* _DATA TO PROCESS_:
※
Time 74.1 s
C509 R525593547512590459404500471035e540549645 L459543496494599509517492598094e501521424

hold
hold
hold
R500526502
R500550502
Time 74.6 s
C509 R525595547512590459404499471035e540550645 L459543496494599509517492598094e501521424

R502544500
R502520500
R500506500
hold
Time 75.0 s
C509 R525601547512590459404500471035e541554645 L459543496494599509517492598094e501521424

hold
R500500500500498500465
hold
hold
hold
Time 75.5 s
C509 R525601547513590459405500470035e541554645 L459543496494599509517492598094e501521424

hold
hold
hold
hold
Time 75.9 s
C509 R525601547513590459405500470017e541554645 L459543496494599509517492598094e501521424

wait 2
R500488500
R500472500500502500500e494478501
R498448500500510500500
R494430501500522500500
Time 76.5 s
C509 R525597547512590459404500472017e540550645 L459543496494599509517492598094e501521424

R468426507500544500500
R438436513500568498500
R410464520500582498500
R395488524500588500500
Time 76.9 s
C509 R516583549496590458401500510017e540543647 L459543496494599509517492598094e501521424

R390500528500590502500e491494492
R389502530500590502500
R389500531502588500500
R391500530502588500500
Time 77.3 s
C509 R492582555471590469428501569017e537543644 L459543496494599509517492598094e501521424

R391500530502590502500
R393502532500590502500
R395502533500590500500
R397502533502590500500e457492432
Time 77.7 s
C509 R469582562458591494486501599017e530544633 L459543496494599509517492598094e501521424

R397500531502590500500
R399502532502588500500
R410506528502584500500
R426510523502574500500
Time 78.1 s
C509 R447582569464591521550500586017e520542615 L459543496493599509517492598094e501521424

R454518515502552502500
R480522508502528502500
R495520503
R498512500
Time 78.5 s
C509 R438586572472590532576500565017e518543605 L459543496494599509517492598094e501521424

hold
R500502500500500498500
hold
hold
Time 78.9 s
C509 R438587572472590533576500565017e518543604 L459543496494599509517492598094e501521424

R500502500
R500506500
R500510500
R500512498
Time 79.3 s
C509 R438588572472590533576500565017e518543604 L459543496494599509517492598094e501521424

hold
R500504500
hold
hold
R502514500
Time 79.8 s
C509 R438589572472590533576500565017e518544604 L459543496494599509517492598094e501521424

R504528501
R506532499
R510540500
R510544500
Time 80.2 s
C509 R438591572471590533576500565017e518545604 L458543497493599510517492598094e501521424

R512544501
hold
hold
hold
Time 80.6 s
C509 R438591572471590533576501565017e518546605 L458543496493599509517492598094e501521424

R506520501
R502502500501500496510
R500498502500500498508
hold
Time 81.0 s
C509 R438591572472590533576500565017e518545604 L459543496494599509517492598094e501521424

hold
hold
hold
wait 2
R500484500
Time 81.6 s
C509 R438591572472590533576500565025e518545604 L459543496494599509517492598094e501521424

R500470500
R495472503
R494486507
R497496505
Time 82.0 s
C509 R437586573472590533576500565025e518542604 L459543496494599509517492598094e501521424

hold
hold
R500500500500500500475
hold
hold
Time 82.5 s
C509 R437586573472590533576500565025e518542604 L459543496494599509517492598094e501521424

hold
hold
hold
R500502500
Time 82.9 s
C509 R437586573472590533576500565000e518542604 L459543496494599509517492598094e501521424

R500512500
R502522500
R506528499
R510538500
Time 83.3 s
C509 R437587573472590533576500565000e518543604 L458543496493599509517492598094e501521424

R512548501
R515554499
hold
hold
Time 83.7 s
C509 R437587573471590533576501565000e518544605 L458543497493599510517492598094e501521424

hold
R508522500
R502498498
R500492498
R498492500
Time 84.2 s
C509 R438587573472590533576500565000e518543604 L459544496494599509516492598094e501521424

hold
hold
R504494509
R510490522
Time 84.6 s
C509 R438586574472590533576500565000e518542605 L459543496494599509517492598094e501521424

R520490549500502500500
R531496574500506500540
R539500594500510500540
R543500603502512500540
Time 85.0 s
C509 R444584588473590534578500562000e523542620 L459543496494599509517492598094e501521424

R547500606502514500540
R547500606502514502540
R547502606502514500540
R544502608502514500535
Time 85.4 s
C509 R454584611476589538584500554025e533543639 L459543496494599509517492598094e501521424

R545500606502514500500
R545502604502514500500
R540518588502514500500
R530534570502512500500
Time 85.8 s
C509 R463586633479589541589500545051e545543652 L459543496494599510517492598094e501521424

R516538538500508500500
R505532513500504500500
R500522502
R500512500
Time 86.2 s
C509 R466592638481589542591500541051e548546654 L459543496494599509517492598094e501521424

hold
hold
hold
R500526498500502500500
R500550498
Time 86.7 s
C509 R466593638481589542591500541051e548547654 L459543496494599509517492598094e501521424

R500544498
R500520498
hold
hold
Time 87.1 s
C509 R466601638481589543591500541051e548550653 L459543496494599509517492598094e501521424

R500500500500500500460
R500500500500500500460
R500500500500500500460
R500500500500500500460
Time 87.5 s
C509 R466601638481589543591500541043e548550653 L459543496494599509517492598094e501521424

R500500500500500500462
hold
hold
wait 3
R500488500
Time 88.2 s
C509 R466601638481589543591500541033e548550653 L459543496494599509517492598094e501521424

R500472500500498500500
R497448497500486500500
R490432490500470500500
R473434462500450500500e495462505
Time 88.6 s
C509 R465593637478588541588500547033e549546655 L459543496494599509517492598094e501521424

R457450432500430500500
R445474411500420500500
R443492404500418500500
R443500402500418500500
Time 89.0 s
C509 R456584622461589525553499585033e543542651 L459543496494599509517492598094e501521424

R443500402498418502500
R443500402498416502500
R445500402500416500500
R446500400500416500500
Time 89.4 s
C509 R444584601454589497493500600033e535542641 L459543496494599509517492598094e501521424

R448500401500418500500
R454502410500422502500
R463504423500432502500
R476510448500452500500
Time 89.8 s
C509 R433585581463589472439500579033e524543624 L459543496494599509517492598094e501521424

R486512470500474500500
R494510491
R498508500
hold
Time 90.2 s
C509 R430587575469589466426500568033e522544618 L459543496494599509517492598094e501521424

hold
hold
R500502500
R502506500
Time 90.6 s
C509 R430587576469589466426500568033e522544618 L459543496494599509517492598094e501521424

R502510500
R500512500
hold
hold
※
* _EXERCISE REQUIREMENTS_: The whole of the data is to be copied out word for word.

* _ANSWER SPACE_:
Time 74.1 s
C509 R525593547512590459404500471035e540549645 L459543496494599509517492598094e501521424

hold
hold
hold
R500526502
R500550502
Time 74.6 s
C509 R525595547512590459404499471035e540550645 L459543496494599509517492598094e501521424

R502544500
R502520500
R500506500
hold
Time 75.0 s
C509 R525601547512590459404500471035e541554645 L459543496494599509517492598094e501521424

hold
R500500500500498500465
hold
hold
hold
Time 75.5 s
C509 R525601547513590459405500470035e541554645 L459543496494599509517492598094e501521424

hold
hold
hold
hold
Time 75.9 s
C509 R525601547513590459405500470017e541554645 L459543496494599509517492598094e501521424

wait 2
R500488500
R500472500500502500500e494478501
R498448500500510500500
R494430501500522500500
Time 76.5 s
C509 R525597547512590459404500472017e540550645 L459543496494599509517492598094e501521424

R468426507500544500500
R438436513500568498500
R410464520500582498500
R395488524500588500500
Time 76.9 s
C509 R516583549496590458401500510017e540543647 L459543496494599509517492598094e501521424

R390500528500590502500e491494492
R389502530500590502500
R389500531502588500500
R391500530502588500500
Time 77.3 s
C509 R492582555471590469428501569017e537543644 L459543496494599509517492598094e501521424

R391500530502590502500
R393502532500590502500
R395502533500590500500
R397502533502590500500e457492432
Time 77.7 s
C509 R469582562458591494486501599017e530544633 L459543496494599509517492598094e501521424

R397500531502590500500
R399502532502588500500
R410506528502584500500
R426510523502574500500
Time 78.1 s
C509 R447582569464591521550500586017e520542615 L459543496493599509517492598094e501521424

R454518515502552502500
R480522508502528502500
R495520503
R498512500
Time 78.5 s
C509 R438586572472590532576500565017e518543605 L459543496494599509517492598094e501521424

hold
R500502500500500498500
hold
hold
Time 78.9 s
C509 R438587572472590533576500565017e518543604 L459543496494599509517492598094e501521424

R500502500
R500506500
R500510500
R500512498
Time 79.3 s
C509 R438588572472590533576500565017e518543604 L459543496494599509517492598094e501521424

hold
R500504500
hold
hold
R502514500
Time 79.8 s
C509 R438589572472590533576500565017e518544604 L459543496494599509517492598094e501521424

R504528501
R506532499
R510540500
R510544500
Time 80.2 s
C509 R438591572471590533576500565017e518545604 L458543497493599510517492598094e501521424

R512544501
hold
hold
hold
Time 80.6 s
C509 R438591572471590533576501565017e518546605 L458543496493599509517492598094e501521424

R506520501
R502502500501500496510
R500498502500500498508
hold
Time 81.0 s
C509 R438591572472590533576500565017e518545604 L459543496494599509517492598094e501521424

hold
hold
hold
wait 2
R500484500
Time 81.6 s
C509 R438591572472590533576500565025e518545604 L459543496494599509517492598094e501521424

R500470500
R495472503
R494486507
R497496505
Time 82.0 s
C509 R437586573472590533576500565025e518542604 L459543496494599509517492598094e501521424

hold
hold
R500500500500500500475
hold
hold
Time 82.5 s
C509 R437586573472590533576500565025e518542604 L459543496494599509517492598094e501521424

hold
hold
hold
R500502500
Time 82.9 s
C509 R437586573472590533576500565000e518542604 L459543496494599509517492598094e501521424

R500512500
R502522500
R506528499
R510538500
Time 83.3 s
C509 R437587573472590533576500565000e518543604 L458543496493599509517492598094e501521424

R512548501
R515554499
hold
hold
Time 83.7 s
C509 R437587573471590533576501565000e518544605 L458543497493599510517492598094e501521424

hold
R508522500
R502498498
R500492498
R498492500
Time 84.2 s
C509 R438587573472590533576500565000e518543604 L459544496494599509516492598094e501521424

hold
hold
R504494509
R510490522
Time 84.6 s
C509 R438586574472590533576500565000e518542605 L459543496494599509517492598094e501521424

R520490549500502500500
R531496574500506500540
R539500594500510500540
R543500603502512500540
Time 85.0 s
C509 R444584588473590534578500562000e523542620 L459543496494599509517492598094e501521424

R547500606502514500540
R547500606502514502540
R547502606502514500540
R544502608502514500535
Time 85.4 s
C509 R454584611476589538584500554025e533543639 L459543496494599509517492598094e501521424

R545500606502514500500
R545502604502514500500
R540518588502514500500
R530534570502512500500
Time 85.8 s
C509 R463586633479589541589500545051e545543652 L459543496494599510517492598094e501521424

R516538538500508500500
R505532513500504500500
R500522502
R500512500
Time 86.2 s
C509 R466592638481589542591500541051e548546654 L459543496494599509517492598094e501521424

hold
hold
hold
R500526498500502500500
R500550498
Time 86.7 s
C509 R466593638481589542591500541051e548547654 L459543496494599509517492598094e501521424

R500544498
R500520498
hold
hold
Time 87.1 s
C509 R466601638481589543591500541051e548550653 L459543496494599509517492598094e501521424

R500500500500500500460
R500500500500500500460
R500500500500500500460
R500500500500500500460
Time 87.5 s
C509 R466601638481589543591500541043e548550653 L459543496494599509517492598094e501521424

R500500500500500500462
hold
hold
wait 3
R500488500
Time 88.2 s
C509 R466601638481589543591500541033e548550653 L459543496494599509517492598094e501521424

R500472500500498500500
R497448497500486500500
R490432490500470500500
R473434462500450500500e495462505
Time 88.6 s
C509 R465593637478588541588500547033e549546655 L459543496494599509517492598094e501521424

R457450432500430500500
R445474411500420500500
R443492404500418500500
R443500402500418500500
Time 89.0 s
C509 R456584622461589525553499585033e543542651 L459543496494599509517492598094e501521424

R443500402498418502500
R443500402498416502500
R445500402500416500500
R446500400500416500500
Time 89.4 s
C509 R444584601454589497493500600033e535542641 L459543496494599509517492598094e501521424

R448500401500418500500
R454502410500422502500
R463504423500432502500
R476510448500452500500
Time 89.8 s
C509 R433585581463589472439500579033e524543624 L459543496494599509517492598094e501521424

R486512470500474500500
R494510491
R498508500
hold
Time 90.2 s
C509 R430587575469589466426500568033e522544618 L459543496494599509517492598094e501521424

hold
hold
R500502500
R502506500
Time 90.6 s
C509 R430587576469589466426500568033e522544618 L459543496494599509517492598094e501521424

R502510500
R500512500
hold
hold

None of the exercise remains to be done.